Depois de levado o caso ao Supremo, todas as teses desenvolvidas pelos contribuintes fracassaram. Uma das mais relevantes - apresentada já na sessão do pleno que acabou por definir a disputa - foi a tentativa de fazer o fisco provar de seu próprio remédio. Ou seja, de tentar convencer os ministros do Supremo a abandonarem o recurso extraordinário já com maioria de oito votos a um a favor do fisco e reiniciarem o julgamento do caso, mas em uma ação direta de inconstitucionalidade (Adin) apresentada pelo PSDB, cujo placar ainda estava zerado. A tese - de que uma ação de chamado controle concentrado de constitucionalidade deve se sobrepôr a um recurso, válido apenas para a parte que por meio dele litiga - é a mesma usada pelo fisco na maior disputa tributária em curso no país. Em 13 de agosto, a PGFN conseguiu convencer os ministros do Supremo a abandonarem um recurso extraordinário que pede a declaração de inconstitucionalidade da inclusão do ICMS na base de cálculo da Cofins já com maioria a favor dos contribuintes, substituindo-o por uma ação declaratória de constitucionalidade (ADC), com placar zerado.
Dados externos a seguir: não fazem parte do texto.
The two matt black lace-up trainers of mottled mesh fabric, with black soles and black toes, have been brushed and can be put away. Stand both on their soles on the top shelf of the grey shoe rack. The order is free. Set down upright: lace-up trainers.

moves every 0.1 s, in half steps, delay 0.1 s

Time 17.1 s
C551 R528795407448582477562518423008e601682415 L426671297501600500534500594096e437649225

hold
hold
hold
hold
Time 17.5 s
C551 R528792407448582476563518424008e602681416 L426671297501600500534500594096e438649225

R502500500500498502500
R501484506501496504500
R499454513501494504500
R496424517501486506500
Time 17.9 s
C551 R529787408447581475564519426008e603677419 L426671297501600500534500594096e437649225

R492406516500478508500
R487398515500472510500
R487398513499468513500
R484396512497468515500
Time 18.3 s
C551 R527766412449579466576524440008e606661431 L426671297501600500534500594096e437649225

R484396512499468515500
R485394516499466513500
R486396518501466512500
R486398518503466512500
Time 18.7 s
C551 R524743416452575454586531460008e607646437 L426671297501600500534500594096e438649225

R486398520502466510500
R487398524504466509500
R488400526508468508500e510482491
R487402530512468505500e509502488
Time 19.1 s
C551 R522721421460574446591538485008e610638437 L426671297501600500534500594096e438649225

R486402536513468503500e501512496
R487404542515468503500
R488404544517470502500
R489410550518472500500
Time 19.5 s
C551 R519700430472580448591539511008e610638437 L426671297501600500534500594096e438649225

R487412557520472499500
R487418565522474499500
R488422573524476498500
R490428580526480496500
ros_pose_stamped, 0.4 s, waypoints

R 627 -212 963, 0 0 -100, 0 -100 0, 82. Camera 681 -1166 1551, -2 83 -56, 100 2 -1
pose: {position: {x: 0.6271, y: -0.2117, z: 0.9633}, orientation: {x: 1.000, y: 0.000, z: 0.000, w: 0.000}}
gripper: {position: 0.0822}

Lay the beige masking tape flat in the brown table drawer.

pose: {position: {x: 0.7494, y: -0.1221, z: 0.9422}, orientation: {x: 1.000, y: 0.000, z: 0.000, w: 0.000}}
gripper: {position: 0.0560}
A tese, no entanto, não emplacou. E seguiu-se o julgamento, que confirmou a vitória do fisco. Na mesma sessão, o pleno analisou um pedido de modulação dos efeitos da decisão - ou seja, sua não-retroatividade -, mas, diante de um placar de cinco votos a cinco, a tese também fracassou. "Foi um julgamento conduzido muito apressadamente pelo ministro Gilmar Mendes", afirma Meyer. Esse é um dos pontos em que ainda há uma possibilidade de reversão na Justiça. A Ordem dos Advogados do Brasil (OAB) deve recorrer da decisão sobre a modulação, com o argumento de que não é necessário um placar de dois terços dos ministros para aprová-la - mas apenas maioria simples. O acórdão do julgamento do Supremo foi publicado na sexta-feira, mas os prazos estão suspensos em função do recesso dos tribunais superiores, que retomam as atividades apenas em fevereiro. Também ainda tramita a Adin do PSDB, rejeitada monocraticamente, mas com agravo regimental já interposto. "A Adin não deve ser julgada no mérito, mas ainda tenho a esperança de que o Supremo seja sensível à modulação", diz Meyer.
No Legislativo, as emendas à MP nº 449 não são a primeira investida das empresas. Já foram apresentados dois projetos de lei sobre o tema - um deles previa o parcelamento da Cofins também em 240 meses, mas apenas para os escritórios de advocacia. Outro projeto, que tramita no Senado desde o início de novembro, é ainda mais generoso: prevê a anistia das dívidas de Cofins para todas as sociedades de profissionais liberais.